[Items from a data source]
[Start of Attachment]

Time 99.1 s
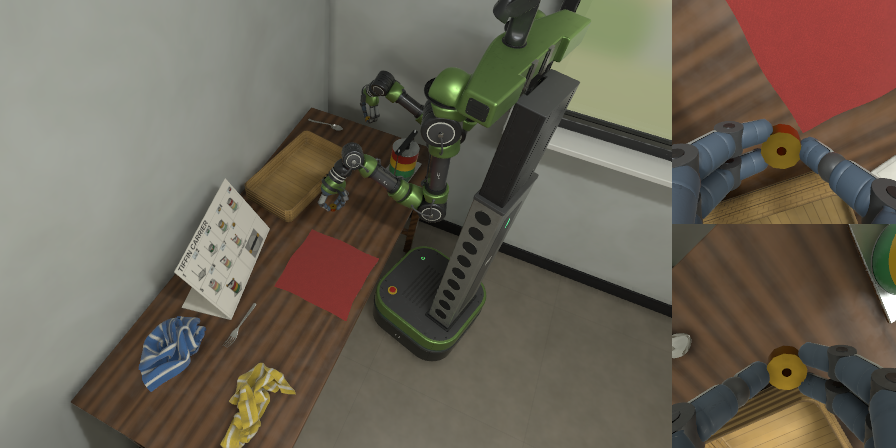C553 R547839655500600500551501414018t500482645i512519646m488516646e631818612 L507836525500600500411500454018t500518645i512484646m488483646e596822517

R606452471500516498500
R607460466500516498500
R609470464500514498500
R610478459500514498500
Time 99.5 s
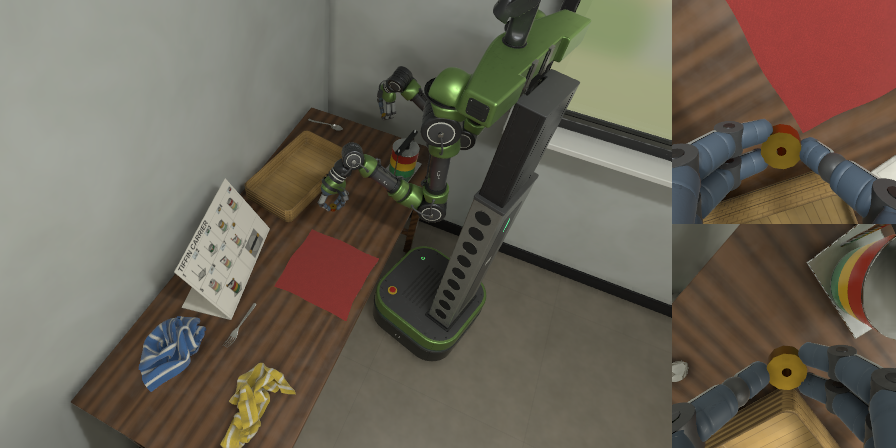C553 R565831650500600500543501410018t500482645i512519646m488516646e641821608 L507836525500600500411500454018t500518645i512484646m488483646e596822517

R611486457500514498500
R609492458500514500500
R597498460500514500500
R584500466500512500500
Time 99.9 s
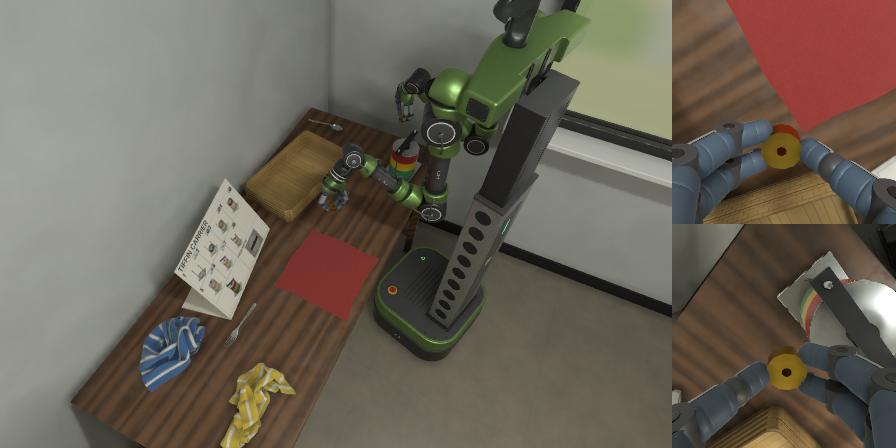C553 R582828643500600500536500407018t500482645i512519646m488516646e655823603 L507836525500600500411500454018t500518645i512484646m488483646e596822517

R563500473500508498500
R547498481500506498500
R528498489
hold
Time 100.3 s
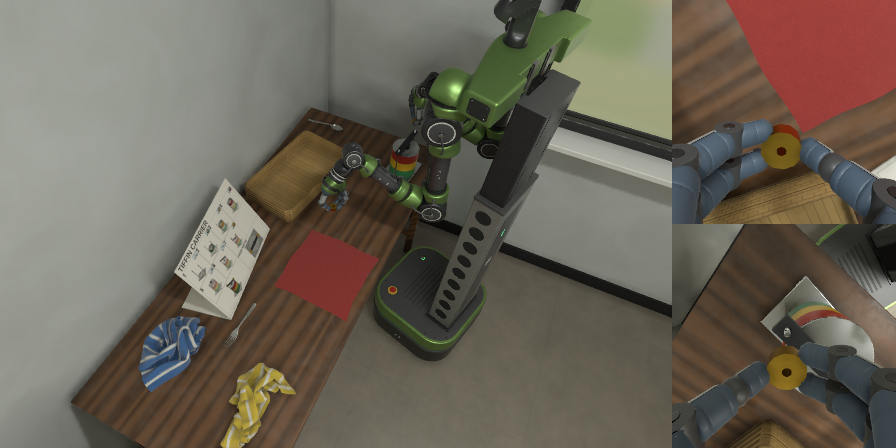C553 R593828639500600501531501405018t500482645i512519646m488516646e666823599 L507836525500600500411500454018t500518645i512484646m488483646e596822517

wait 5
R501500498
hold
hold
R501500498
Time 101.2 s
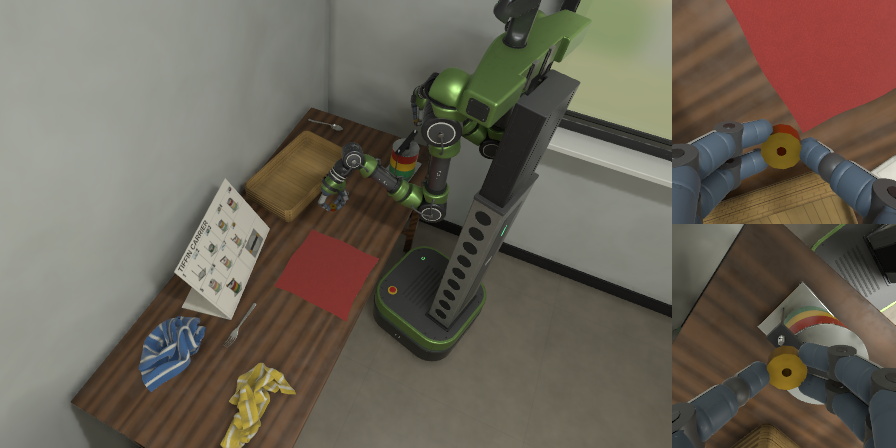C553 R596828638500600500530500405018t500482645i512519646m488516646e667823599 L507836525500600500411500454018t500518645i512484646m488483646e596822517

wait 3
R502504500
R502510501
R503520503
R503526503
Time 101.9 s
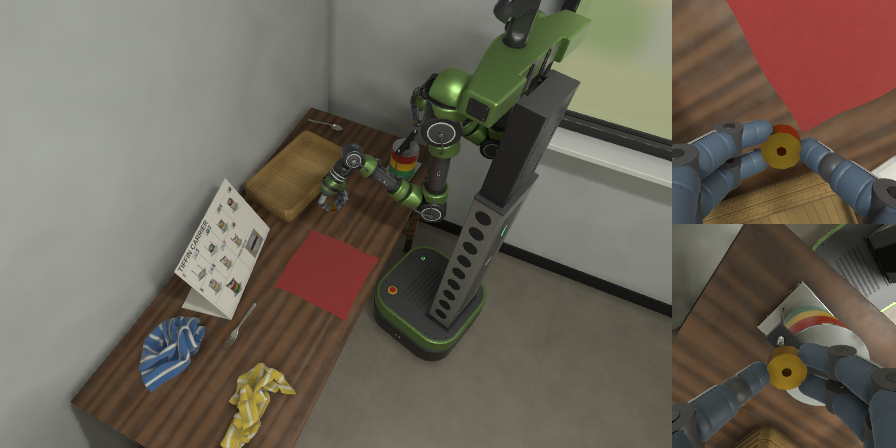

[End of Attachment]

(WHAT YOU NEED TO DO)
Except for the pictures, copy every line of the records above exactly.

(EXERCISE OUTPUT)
Time 99.1 s
C553 R547839655500600500551501414018t500482645i512519646m488516646e631818612 L507836525500600500411500454018t500518645i512484646m488483646e596822517

R606452471500516498500
R607460466500516498500
R609470464500514498500
R610478459500514498500
Time 99.5 s
C553 R565831650500600500543501410018t500482645i512519646m488516646e641821608 L507836525500600500411500454018t500518645i512484646m488483646e596822517

R611486457500514498500
R609492458500514500500
R597498460500514500500
R584500466500512500500
Time 99.9 s
C553 R582828643500600500536500407018t500482645i512519646m488516646e655823603 L507836525500600500411500454018t500518645i512484646m488483646e596822517

R563500473500508498500
R547498481500506498500
R528498489
hold
Time 100.3 s
C553 R593828639500600501531501405018t500482645i512519646m488516646e666823599 L507836525500600500411500454018t500518645i512484646m488483646e596822517

wait 5
R501500498
hold
hold
R501500498
Time 101.2 s
C553 R596828638500600500530500405018t500482645i512519646m488516646e667823599 L507836525500600500411500454018t500518645i512484646m488483646e596822517

wait 3
R502504500
R502510501
R503520503
R503526503
Time 101.9 s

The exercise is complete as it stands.